We traced and atomically modeled the pUL6 dodecameric portal ab initio using the C12 symmetry map and with the aid of secondary structure predictions obtained from Phyre2[46]. Homologs of HSV-1 pUL6 from enterobacteria phage P22 (PDBs 5JJ1 and 5JJ3), bacteriophage SPP1 (PDB 2JES), and bacteriophage T4 (PDB 3JA7) were also used to help determine the correct trace (Extended Data Fig. 5). Side chain densities were consistently visible in the C12 map and served as reliable markers during registration; manually built models were then refined with real space refinement in Phenix. Final post-refinement validation statistics for all atomic models are tabulated in Extended Data Table 1. As we were unable to definitively identify the proteins that constituted the tentacle helices observed in between the dodecameric portal and portal cap, we were unable to register amino acid sequences for these densities. However, we built poly-alanine helices into these densities using observable C-alpha bumps through the C-alpha_Baton_Mode and Ca_Zone->Mainchain utilities in COOT.

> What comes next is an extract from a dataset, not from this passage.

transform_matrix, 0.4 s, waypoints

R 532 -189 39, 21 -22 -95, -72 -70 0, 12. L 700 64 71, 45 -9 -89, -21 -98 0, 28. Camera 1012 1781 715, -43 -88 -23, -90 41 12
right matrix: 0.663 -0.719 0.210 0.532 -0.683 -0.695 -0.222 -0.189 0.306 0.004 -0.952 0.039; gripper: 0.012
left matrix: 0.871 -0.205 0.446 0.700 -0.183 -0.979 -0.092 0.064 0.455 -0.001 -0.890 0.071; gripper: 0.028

Flexible fitting of terminal DNA.

To model the terminal DNA within the portal channel, we first generated a relaxed, straight segment of double-stranded B-form DNA with 90 repeating cytosine base pairs using the Ideal_DNA/RNA utility in COOT. After rigid body-fitting our ideal dsDNA into our asymmetric reconstruction of terminal DNA, we used Chimera[43] to mask out density beyond the central cylindrical region of the portal channel. The resulting map and 90 bp ideal dsDNA model were then submitted to a Molecular Dynamics Flexible Fitting (MDFF)[47] simulation session to flexibly fit the ideal dsDNA into the density map. Using the resulting dsDNA atomic model with improved density map fit, we determined that the length of visible dsDNA within the portal channel was approximately 67 bp long. Given that the last-packaged terminal DNA base pair must be oriented most distal from the capsid interior, we assigned this 67 bp long sequence to the last 67 bp of the HSV-1 concatemer and truncated and mutated our flexibly-fit dsDNA model accordingly. After manually adding an overhanging cytosine at the distal 3’ end (adjacent to the portal cap) as consistent with the concatemeric cleavage site, we used Color_Zone in Chimera[43] to segment out a more accurate DNA density from our asymmetric terminal DNA reconstruction. This improved segmented map and our modified 67 bp model were then submitted for a second round of MDFF simulation to obtain our final terminal DNA model.

Data availability.

The five cryoEM maps have been deposited in the Electron Microscopy Data Bank (EMDB) under accession numbers EMD-9860 (C5 portal vertex reconstruction), EMD-9861 (C1 portal vertex reconstruction), EMD-9862 (C12 portal reconstruction), EMD-9863 (C1 terminal DNA and portal vertex reconstruction), and EMD-9864 (C1 virion reconstruction). The atomic models for pUL6 and periportal capsid/CATC proteins have been deposited in the Protein Data Bank (PDB) under accession numbers PDB-6OD7 and PDB-6ODM, respectively.